私はですね、えー、日本は「まあまあ、なあなあ」の社会だから、ま、こんなことがあっても医療は大丈夫だと思われる人もいるでしょうけどね、だけど私は、これはやっぱりダメだと思いますね。えー、厚労省、医師会、そしてその医師本人…発言された医師本人の、まずは誠意に期待したいと思います、ええ。





ま、厚労省は国民のために存在します。医師会もですね、医師のためもあるけど患者のためにも存在しとります。だからこの医療の正常化というものをですね(音声が飛んでいて不明)…の責任がある厚労省と医師会が、まずは村の掟ではなくて、近代国家の法律と倫理に基づいた行動を望みたいと思います。

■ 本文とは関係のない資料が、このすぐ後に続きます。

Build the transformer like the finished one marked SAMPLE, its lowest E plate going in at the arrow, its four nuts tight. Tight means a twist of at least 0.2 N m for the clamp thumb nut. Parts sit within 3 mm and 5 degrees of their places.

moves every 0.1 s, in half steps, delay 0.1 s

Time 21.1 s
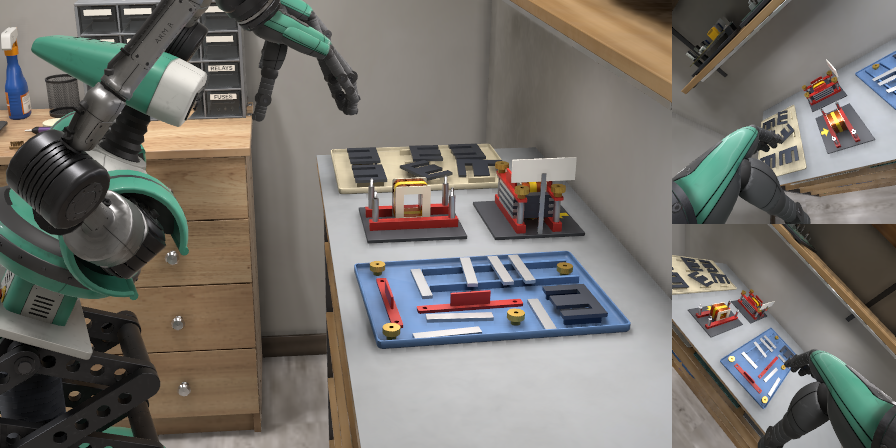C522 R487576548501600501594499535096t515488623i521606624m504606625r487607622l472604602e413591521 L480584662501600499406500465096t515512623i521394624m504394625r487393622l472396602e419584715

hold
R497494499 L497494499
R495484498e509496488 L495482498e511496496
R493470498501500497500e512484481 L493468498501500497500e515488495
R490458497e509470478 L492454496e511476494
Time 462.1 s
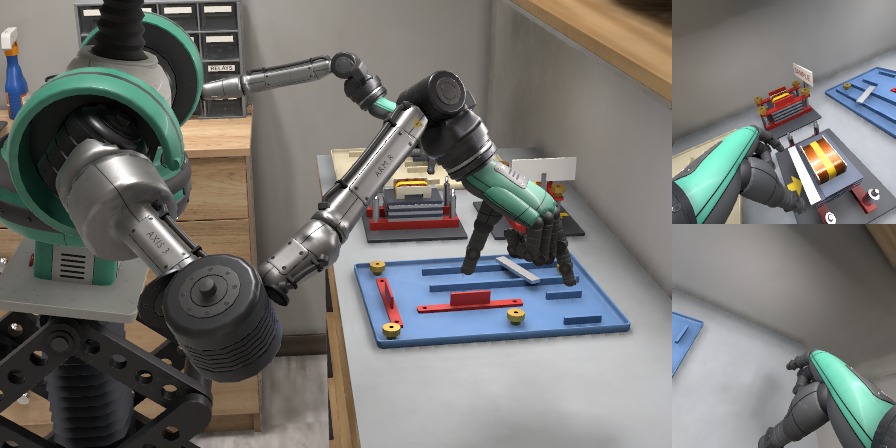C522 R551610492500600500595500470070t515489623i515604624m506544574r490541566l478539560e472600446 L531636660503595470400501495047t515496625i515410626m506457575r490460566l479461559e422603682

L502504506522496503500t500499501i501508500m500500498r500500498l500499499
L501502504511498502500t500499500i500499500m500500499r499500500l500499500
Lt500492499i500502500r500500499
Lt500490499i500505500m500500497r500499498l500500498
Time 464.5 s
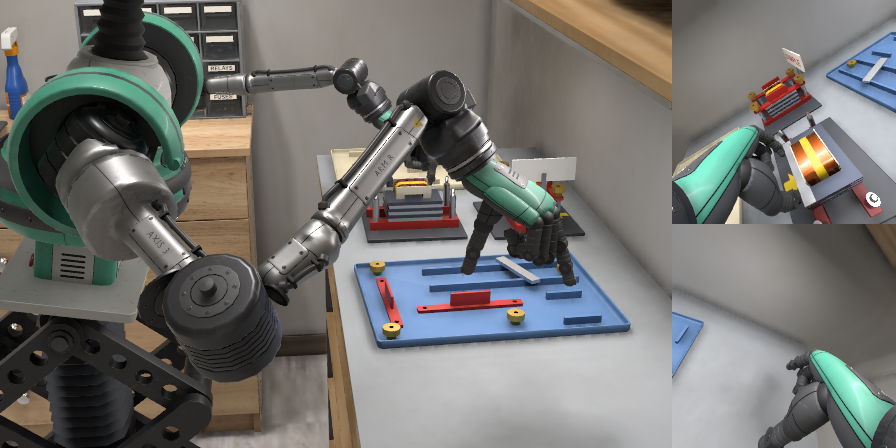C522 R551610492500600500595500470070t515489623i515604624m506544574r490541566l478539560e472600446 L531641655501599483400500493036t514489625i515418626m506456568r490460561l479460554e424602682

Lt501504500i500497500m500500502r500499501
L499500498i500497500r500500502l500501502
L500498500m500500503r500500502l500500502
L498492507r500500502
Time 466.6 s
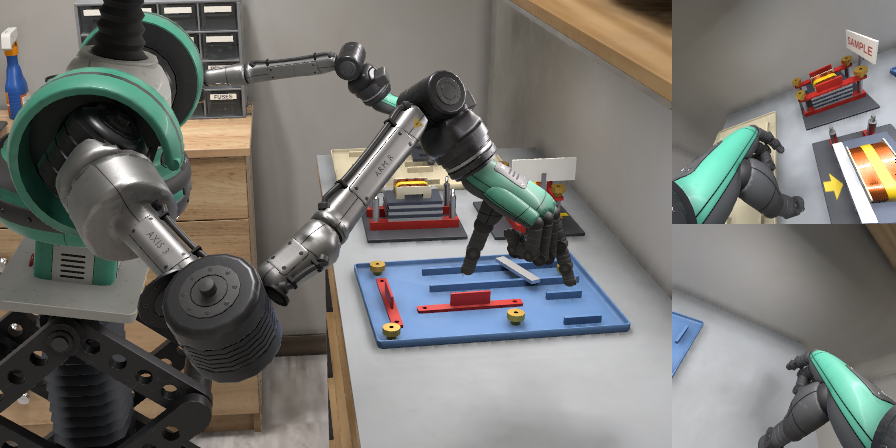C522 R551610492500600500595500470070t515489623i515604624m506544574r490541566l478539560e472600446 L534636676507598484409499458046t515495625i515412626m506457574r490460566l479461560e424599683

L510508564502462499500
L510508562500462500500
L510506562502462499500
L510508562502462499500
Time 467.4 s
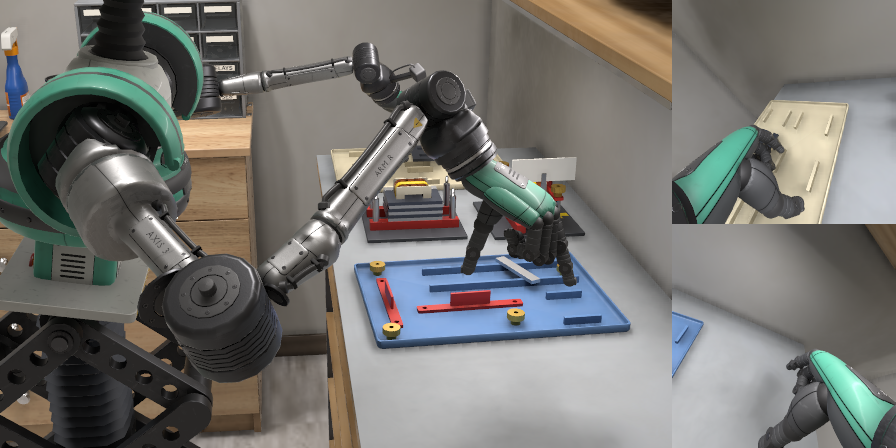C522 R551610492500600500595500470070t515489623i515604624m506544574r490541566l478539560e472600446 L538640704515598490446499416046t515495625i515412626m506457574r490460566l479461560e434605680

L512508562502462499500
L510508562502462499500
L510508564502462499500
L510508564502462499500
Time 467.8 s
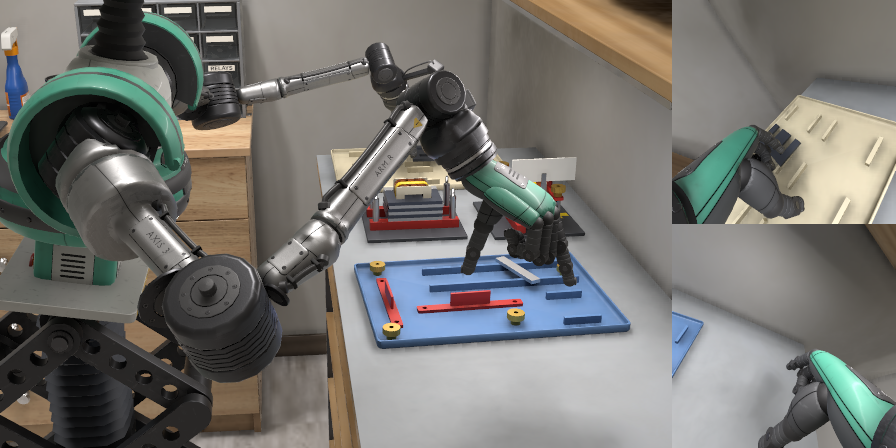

最低でもですね、えー、なぜこのようなことを医師が言ってもいいのか? と。医師の権限ってのはどこまであるのか? と。治療における放射線の被曝と、それから東電の被曝というのは同じなのか? ま、このぐらいの解釈はですね、はっきりとした解釈を厚労省と医師会とで述べて頂きたい。私が厚労省の法律を読む限り…電離放射線障害防止規則ですね、それはまったく違うことが書いてあります。





ですから厚労省はやっぱり、えー、国民の税金を使った、あー、この…省庁としてですね、ここは毅然たる態度、もしくはステイトメントをですね、えー、出して頂きたい、と。これは日本の医療にとって極めて大切なことだ、と。そうしないとお医者さんはなんでもやっていい、と…まぁいうことになって、えー、大変に信頼性を失うと私は思っております。